LLMs achieve adult human performance on higher-order theory of mind tasks (2405.18870v2)

Published 29 May 2024 in cs.AI, cs.CL, and cs.HC

Abstract: This paper examines the extent to which LLMs have developed higher-order theory of mind (ToM); the human ability to reason about multiple mental and emotional states in a recursive manner (e.g. I think that you believe that she knows). This paper builds on prior work by introducing a handwritten test suite -- Multi-Order Theory of Mind Q&A -- and using it to compare the performance of five LLMs to a newly gathered adult human benchmark. We find that GPT-4 and Flan-PaLM reach adult-level and near adult-level performance on ToM tasks overall, and that GPT-4 exceeds adult performance on 6th order inferences. Our results suggest that there is an interplay between model size and finetuning for the realisation of ToM abilities, and that the best-performing LLMs have developed a generalised capacity for ToM. Given the role that higher-order ToM plays in a wide range of cooperative and competitive human behaviours, these findings have significant implications for user-facing LLM applications.

PDF HTML Abstract

Assessment of Higher-Order Theory of Mind in LLMs Using Multi-Order Benchmarks

The paper investigates the development of higher-order Theory of Mind (ToM) capabilities in LLMs through a new benchmark suite, the Multi-Order Theory of Mind Question Answer (MoToMQA). The paper evaluates the performance of five LLMs—LaMDA, PaLM, Flan-PaLM, GPT-3.5, and GPT-4—against human adults. Notably, GPT-4 and Flan-PaLM exhibit performance at or near adult human levels, with GPT-4 surpassing human performance on sixth-order ToM inferences.

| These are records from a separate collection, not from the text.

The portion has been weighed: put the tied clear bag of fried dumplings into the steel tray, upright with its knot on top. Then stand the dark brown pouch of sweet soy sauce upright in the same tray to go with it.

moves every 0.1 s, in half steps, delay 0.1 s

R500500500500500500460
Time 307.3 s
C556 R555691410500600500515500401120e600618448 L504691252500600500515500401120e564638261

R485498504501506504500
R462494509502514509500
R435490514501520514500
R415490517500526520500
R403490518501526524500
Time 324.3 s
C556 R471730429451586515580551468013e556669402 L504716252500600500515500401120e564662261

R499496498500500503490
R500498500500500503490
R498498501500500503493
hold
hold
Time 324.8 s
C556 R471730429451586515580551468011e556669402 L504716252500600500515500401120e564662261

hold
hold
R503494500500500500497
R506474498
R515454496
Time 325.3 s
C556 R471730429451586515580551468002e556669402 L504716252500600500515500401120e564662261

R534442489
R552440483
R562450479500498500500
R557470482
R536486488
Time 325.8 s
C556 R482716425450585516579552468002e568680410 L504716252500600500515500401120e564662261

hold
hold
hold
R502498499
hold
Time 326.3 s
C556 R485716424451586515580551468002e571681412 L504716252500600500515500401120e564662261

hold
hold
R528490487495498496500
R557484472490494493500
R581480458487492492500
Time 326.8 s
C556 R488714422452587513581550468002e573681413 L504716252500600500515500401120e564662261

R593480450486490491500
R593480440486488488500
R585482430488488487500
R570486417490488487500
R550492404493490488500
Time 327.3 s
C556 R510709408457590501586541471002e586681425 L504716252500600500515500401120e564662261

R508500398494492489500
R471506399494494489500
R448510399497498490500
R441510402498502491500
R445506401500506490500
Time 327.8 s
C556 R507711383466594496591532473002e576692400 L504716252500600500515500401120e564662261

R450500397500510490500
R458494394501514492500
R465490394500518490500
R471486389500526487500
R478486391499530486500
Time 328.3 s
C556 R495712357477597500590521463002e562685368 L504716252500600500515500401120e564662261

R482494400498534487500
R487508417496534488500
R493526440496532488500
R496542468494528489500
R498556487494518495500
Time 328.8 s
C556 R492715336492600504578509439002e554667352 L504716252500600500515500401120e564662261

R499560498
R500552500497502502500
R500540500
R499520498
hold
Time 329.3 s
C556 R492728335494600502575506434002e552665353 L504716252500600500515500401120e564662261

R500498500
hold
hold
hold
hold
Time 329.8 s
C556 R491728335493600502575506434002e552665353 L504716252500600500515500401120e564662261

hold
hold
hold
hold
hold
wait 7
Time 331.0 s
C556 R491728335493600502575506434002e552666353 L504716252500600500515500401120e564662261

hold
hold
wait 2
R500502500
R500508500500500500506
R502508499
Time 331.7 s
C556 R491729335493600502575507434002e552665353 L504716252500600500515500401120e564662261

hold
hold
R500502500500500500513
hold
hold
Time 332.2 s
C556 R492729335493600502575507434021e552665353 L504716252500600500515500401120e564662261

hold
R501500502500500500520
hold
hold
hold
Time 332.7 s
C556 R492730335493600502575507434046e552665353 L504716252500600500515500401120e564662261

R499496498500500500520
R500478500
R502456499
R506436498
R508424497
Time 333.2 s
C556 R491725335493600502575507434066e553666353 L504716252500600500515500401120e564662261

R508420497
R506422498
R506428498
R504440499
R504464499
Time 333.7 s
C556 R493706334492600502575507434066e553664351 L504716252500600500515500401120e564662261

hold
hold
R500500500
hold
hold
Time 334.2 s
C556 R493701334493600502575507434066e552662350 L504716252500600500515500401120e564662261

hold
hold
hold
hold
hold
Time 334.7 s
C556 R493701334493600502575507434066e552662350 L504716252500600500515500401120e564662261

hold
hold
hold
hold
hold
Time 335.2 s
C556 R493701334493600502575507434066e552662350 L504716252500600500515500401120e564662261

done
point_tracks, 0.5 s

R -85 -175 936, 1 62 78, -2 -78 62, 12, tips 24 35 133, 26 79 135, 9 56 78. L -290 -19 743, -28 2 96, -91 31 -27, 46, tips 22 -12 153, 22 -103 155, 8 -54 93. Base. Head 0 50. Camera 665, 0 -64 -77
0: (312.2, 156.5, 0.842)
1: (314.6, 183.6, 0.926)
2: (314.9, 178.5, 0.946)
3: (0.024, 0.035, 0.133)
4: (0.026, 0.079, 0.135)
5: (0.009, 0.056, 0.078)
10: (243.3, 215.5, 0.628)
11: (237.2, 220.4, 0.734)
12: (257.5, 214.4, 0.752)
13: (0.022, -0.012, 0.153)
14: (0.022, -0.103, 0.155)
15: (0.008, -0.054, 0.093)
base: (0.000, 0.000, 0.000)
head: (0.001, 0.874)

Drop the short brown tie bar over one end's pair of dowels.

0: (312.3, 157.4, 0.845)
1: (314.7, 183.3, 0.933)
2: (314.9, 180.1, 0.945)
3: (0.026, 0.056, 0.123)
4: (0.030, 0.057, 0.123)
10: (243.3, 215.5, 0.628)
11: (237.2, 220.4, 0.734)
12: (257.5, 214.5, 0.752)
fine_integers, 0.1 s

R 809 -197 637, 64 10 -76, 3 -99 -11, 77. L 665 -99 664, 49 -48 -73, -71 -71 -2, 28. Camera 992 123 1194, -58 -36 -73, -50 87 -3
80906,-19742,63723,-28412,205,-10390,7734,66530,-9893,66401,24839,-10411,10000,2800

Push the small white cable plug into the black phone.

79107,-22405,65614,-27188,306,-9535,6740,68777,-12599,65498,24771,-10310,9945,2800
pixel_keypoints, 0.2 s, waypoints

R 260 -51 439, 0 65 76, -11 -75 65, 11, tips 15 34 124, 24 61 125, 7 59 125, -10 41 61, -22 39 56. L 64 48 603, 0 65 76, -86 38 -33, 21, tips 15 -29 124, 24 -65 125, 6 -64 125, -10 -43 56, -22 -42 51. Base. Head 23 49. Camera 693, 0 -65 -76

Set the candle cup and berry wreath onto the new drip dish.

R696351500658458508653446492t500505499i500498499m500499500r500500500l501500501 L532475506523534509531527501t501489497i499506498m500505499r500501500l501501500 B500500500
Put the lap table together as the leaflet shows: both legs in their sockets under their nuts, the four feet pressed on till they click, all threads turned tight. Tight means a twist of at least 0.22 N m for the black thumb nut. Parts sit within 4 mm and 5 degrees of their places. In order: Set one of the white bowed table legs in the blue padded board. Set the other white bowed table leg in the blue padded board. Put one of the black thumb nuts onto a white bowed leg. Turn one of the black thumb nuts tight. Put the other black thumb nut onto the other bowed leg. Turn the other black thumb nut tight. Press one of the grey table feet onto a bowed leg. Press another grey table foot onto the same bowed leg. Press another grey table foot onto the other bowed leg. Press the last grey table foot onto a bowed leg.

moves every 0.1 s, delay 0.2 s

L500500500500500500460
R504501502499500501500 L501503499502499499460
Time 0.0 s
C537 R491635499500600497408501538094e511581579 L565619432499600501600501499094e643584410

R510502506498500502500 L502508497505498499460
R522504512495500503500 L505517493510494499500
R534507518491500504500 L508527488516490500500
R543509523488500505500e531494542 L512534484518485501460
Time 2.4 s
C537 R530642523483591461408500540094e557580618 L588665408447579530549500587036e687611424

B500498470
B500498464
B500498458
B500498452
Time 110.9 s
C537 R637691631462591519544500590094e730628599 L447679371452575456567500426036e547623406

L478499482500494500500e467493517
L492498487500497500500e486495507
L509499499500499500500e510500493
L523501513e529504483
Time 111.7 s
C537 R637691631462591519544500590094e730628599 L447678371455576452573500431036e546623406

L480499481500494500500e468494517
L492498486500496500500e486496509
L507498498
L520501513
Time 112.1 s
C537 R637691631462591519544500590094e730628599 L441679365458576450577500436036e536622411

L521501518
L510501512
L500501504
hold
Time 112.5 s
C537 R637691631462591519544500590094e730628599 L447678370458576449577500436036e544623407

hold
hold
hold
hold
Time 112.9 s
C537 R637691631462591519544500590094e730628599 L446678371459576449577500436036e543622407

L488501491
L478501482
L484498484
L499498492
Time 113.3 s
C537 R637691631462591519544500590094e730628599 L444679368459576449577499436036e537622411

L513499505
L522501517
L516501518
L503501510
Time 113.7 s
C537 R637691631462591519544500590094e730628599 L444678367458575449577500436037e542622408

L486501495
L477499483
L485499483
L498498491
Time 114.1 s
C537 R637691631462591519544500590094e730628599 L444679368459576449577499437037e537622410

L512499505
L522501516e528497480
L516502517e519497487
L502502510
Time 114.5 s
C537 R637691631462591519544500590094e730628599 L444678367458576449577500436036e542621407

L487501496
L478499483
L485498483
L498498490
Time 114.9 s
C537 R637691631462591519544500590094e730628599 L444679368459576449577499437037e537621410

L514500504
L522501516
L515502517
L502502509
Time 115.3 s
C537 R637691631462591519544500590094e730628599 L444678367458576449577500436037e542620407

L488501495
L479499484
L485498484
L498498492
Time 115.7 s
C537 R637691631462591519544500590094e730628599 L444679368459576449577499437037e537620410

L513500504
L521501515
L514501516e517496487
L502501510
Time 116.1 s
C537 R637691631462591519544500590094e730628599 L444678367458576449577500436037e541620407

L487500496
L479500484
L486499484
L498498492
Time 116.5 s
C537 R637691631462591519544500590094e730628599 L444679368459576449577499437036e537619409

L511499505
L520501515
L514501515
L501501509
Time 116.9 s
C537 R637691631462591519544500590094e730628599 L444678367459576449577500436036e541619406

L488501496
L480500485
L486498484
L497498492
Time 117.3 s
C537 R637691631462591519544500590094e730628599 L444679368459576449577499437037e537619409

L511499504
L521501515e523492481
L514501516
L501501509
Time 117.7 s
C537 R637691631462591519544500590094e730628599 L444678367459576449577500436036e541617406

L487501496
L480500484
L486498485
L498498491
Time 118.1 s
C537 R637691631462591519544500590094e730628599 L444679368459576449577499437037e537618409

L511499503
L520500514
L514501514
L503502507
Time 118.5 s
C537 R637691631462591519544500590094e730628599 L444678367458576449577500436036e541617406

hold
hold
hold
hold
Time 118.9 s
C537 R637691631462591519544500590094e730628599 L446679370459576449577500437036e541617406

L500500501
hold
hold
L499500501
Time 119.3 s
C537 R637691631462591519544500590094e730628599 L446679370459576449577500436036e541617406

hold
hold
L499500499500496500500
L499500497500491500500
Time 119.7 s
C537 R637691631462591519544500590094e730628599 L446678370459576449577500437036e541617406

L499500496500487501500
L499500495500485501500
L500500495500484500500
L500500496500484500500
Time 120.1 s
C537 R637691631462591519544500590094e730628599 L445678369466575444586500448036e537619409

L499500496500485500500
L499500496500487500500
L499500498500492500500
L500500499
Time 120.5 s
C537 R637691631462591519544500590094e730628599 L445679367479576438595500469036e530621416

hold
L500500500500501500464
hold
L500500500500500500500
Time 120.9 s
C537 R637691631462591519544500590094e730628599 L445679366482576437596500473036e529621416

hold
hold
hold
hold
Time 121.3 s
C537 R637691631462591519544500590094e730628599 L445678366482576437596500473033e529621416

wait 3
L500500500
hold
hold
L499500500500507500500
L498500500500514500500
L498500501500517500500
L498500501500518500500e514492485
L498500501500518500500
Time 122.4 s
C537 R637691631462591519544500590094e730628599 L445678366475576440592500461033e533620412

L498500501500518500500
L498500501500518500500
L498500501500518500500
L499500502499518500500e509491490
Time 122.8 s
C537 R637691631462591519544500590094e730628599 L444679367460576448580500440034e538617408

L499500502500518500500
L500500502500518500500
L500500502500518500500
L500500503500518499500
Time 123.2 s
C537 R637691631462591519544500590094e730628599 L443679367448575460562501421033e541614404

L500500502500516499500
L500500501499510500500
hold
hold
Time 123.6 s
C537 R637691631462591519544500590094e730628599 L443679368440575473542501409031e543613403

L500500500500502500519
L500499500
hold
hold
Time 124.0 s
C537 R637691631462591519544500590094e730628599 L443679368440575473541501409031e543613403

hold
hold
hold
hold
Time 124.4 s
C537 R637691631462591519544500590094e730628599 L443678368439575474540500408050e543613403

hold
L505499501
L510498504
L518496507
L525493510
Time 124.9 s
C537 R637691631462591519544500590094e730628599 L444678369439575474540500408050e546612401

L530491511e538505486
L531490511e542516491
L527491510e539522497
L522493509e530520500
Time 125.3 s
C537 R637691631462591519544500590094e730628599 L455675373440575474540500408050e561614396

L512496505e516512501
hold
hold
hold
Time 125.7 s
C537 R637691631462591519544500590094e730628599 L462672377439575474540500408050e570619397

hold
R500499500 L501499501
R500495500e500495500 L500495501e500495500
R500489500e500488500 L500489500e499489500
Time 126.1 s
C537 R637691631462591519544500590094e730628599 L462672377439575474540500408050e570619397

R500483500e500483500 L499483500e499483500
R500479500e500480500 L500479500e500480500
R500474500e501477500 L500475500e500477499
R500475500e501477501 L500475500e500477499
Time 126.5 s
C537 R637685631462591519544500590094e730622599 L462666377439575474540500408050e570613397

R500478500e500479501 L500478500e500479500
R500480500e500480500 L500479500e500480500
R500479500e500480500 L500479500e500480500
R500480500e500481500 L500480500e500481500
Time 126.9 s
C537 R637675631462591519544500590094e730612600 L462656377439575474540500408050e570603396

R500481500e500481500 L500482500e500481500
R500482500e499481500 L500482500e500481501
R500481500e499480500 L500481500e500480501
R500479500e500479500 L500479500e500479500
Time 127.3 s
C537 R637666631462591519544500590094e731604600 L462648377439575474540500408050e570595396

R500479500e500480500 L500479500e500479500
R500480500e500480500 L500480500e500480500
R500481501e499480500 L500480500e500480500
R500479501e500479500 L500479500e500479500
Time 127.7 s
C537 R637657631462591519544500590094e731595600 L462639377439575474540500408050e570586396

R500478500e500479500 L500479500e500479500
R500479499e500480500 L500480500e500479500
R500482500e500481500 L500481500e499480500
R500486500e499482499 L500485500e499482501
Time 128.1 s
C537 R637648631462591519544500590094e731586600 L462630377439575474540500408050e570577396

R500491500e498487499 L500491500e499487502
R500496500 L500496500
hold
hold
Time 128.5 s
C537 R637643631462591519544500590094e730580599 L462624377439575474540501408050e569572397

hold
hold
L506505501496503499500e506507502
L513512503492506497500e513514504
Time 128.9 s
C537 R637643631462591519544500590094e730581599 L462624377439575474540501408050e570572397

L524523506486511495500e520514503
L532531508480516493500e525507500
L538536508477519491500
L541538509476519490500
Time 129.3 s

Introduction to Theory of Mind and Literature Context

ToM is a critical aspect of human social intelligence, enabling individuals to reason about others' mental states and predict behaviors. While previous research has confirmed ToM competencies in LLMs, most studies focus on second-order ToM. This paper extends the assessment to sixth-order ToM through a novel benchmark—MoToMQA—comprising true/false questions derived from short-form stories.

Methodology and Benchmark Design

MoToMQA is based on a validated ToM test for adults, encompassing seven stories with 20 statements each. These statements are categorized into orders and levels to distinguish between mental inferences and factual recall. The benchmark features two prompt conditions for LLMs (human and simplified) and controls for memory in human participants by presenting stories with and without visibility during testing.

Results and Analysis

ToM Task Performance

A comparison of LLM and human performances revealed significant variations:

Best Performing Models: GPT-4 and Flan-PaLM demonstrated superior performance, with no significant differences between them. Both models, however, outperformed GPT-3.5, PaLM, and LaMDA significantly.
Human vs. Models: Humans outperformed Flan-PaLM but showed no significant difference from GPT-4, underscoring GPT-4's capability in higher-order ToM.
Order-Specific Analysis:
- GPT-4 and Flan-PaLM showed high accuracy across all orders, with distinct performance declines aligned with higher order complexities.
- Human performance was significantly higher at fifth-order compared to fourth-order, suggesting a cognitive process enhancement.

Factual Task Performance

Both GPT-4 and Flan-PaLM excelled in factual recall, significantly outperforming other models but not differing significantly from human performance. This highlights the models' learning capacity extends beyond syntactic complexity to factual content comprehension.

Comparative Analysis

Notably, both humans and LLMs showcased better performance on factual tasks compared to ToM tasks, consistent with prior studies. This suggests that ToM reasoning poses a more significant challenge to models, likely due to the necessity of generalizing social knowledge from pretraining data.

Implications and Future Research

The research elucidates the potential of larger, fine-tuned models like GPT-4 and Flan-PaLM in achieving advanced ToM capabilities. This aligns with the notion of scaling laws, where model size and fine-tuning play pivotal roles in realizing ToM competencies. However, ethical considerations arise from such capabilities, including the potential for manipulation and the need for technical guardrails.

Continued investigations should:

Expand benchmarks to include multi-lingual and culturally diverse scenarios.
Extend the testing beyond sixth-order ToM to explore the limits of both human and model capacities.
Incorporate multimodal signals to better align LLM ToM assessments with real-world human interactions.

In conclusion, the paper presents compelling evidence of the advanced ToM capabilities in state-of-the-art LLMs, particularly GPT-4, and elucidates directions for future research to further understand and ethically leverage these capabilities.